Reputation: 225
At Bernie's request I'm trying to condense this to a simpler example:
I have a CSV file, which contains a month where the days of the week are the column headers:
Monday,Tuesday,Wednesday,Thursday,Friday,Saturday,Sunday
1,2,3,4,5,6,7
8,9,10,11,12,13,14
15,16,17,18,19,20,21
22,23,24,25,26,27,28
In the command line, I've created an SQLite table, days:
sqlite> CREATE TABLE days(
...> Monday int,
...> Tuesday int,
...> Wednesday int,
...> Thursday int,
...> Friday int,
...> Saturday int,
...> Sunday int
...> );
When attempting to import the data from the csv, here's what I get:
sqlite> .import example.csv days
Error: example.csv line 1: expected 7 columns of data but found 1
How can I import this csv file to the database such that it recognizes every new row? Thanks!
Upvotes: 0
Views: 2621
Reputation: 190
Check out termsql, it's a tool made for purposes like this one. Your task would be very easy with it.
Manual: http://tobimensch.github.io/termsql/
Check the examples at the bottom of the page. There's one for CSV import there, and also check what the different options are.
Project: https://github.com/tobimensch/termsql
Upvotes: 0
Reputation: 3348
The SQLite shell is rather finnicky. The current version doesn't do row headers, and its behaviour diverges between the standard (RFC 4180) and common practise. The upcoming 3.8 release will do row headers.
Since you are using Python, you may find the APSW Shell useful (disclosure: I am the author). You can use it from the command line just like the SQLite shell, and you can use it programmatically including adding your own commands.
Of note is that it has an autoimport command that just figures everything out including headers, separators, data types etc.
sqlite> .help autoimport
.autoimport FILENAME ?TABLE? Imports filename creating a table and
automatically working out separators and data
types (alternative to .import command)
The import command requires that you precisely pre-setup the table and schema,
and set the data separators (eg commas or tabs). In many cases this information
can be automatically deduced from the file contents which is what this command
does.

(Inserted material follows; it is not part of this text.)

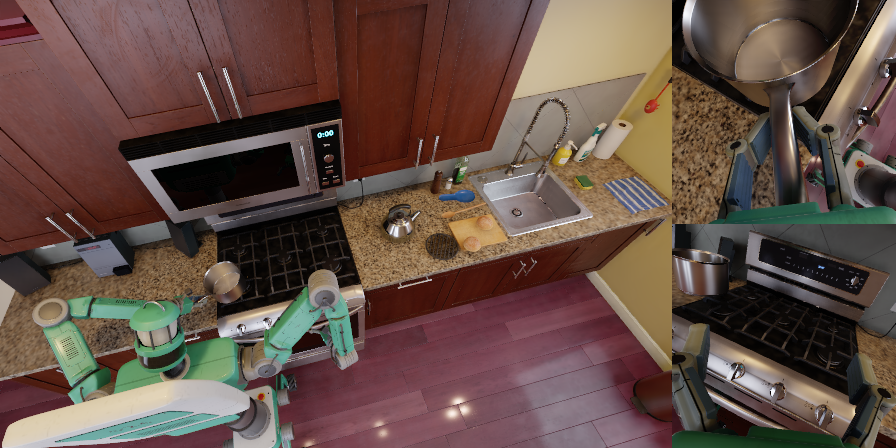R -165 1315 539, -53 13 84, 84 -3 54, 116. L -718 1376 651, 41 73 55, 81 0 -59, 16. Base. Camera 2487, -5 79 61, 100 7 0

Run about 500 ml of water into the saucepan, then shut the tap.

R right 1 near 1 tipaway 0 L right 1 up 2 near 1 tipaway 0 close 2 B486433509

There must be at least two columns and two rows.
If the table is not specified then the basename of the file will be used.
Additionally the type of the contents of each column is also deduced - for
example if it is a number or date. Empty values are turned into nulls. Dates
are normalized into YYYY-MM-DD format and DateTime are normalized into ISO8601
format to allow easy sorting and searching. 4 digit years must be used to
detect dates. US (swapped day and month) versus rest of the world is also
detected providing there is at least one value that resolves the ambiguity.
Care is taken to ensure that columns looking like numbers are only treated as
numbers if they do not have unnecessary leading zeroes or plus signs. This is
to avoid treating phone numbers and similar number like strings as integers.
This command can take quite some time on large files as they are effectively
imported twice. The first time is to determine the format and the types for
each column while the second pass actually imports the data.
Upvotes: 0
Reputation: 128
You need to include the following line prior to executing the .import command:
.separator ,
This tells the import command to look for the separator (in this case, comma).